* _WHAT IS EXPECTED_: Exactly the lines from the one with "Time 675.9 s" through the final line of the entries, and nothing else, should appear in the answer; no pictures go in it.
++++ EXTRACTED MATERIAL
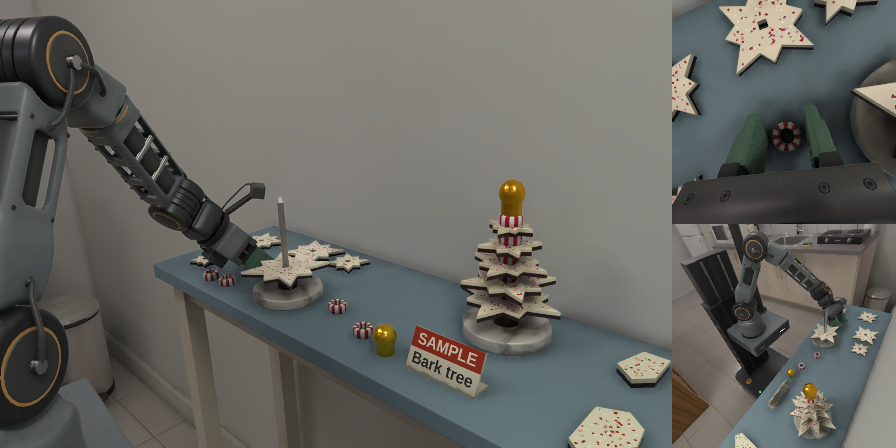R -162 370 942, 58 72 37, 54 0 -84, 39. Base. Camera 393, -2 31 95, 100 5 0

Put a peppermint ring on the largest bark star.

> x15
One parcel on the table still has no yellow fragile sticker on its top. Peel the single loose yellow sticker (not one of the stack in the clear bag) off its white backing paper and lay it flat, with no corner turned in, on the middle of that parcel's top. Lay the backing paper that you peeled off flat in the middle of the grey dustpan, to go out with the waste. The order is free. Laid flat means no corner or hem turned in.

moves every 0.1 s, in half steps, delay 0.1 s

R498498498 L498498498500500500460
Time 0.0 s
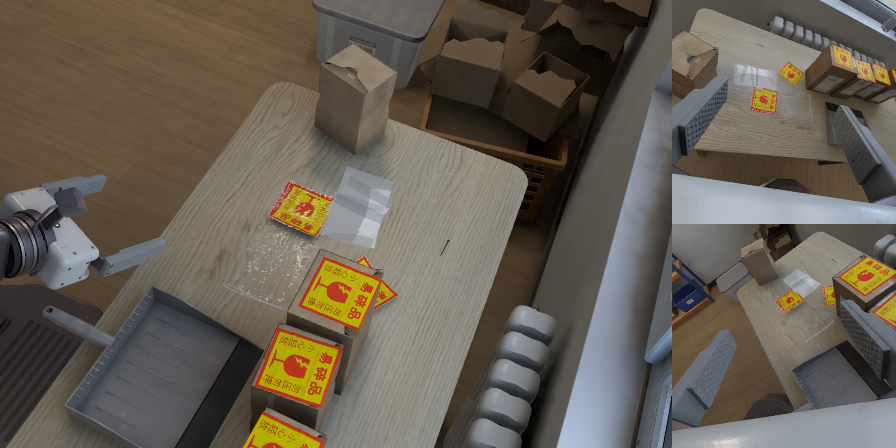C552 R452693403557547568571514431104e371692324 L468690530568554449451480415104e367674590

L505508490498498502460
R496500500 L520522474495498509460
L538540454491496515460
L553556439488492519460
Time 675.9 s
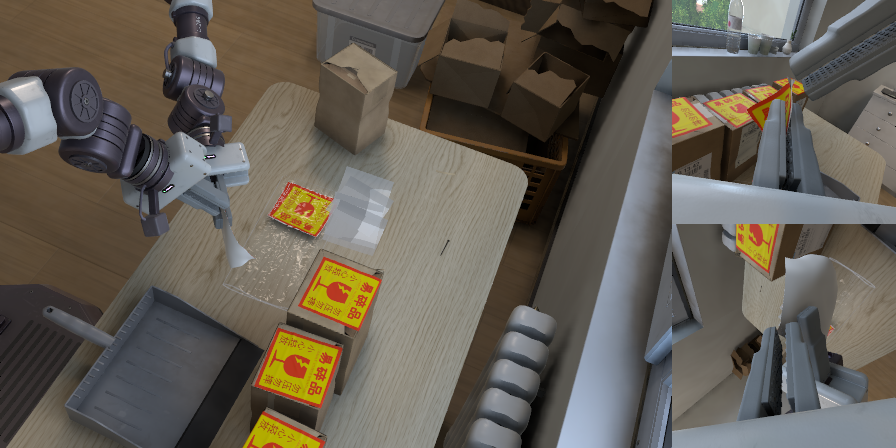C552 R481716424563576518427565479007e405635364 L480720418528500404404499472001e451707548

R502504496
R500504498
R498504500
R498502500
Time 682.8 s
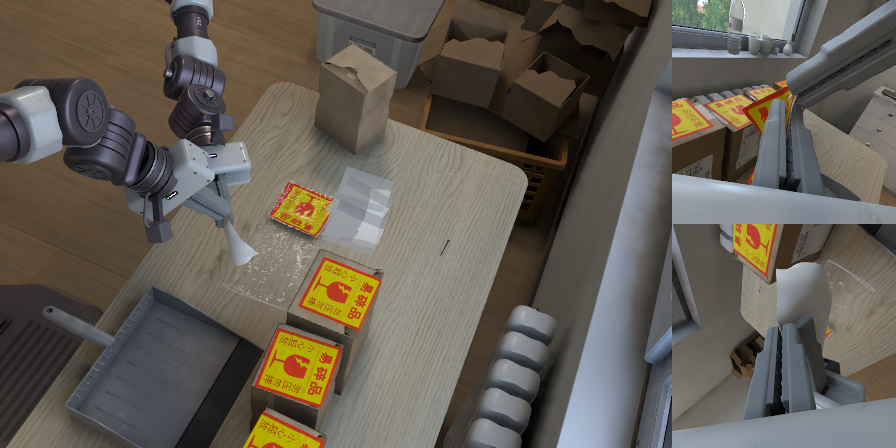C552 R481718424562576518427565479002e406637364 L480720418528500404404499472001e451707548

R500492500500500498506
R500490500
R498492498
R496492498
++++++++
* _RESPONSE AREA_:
Time 675.9 s
C552 R481716424563576518427565479007e405635364 L480720418528500404404499472001e451707548

R502504496
R500504498
R498504500
R498502500
Time 682.8 s
C552 R481718424562576518427565479002e406637364 L480720418528500404404499472001e451707548

R500492500500500498506
R500490500
R498492498
R496492498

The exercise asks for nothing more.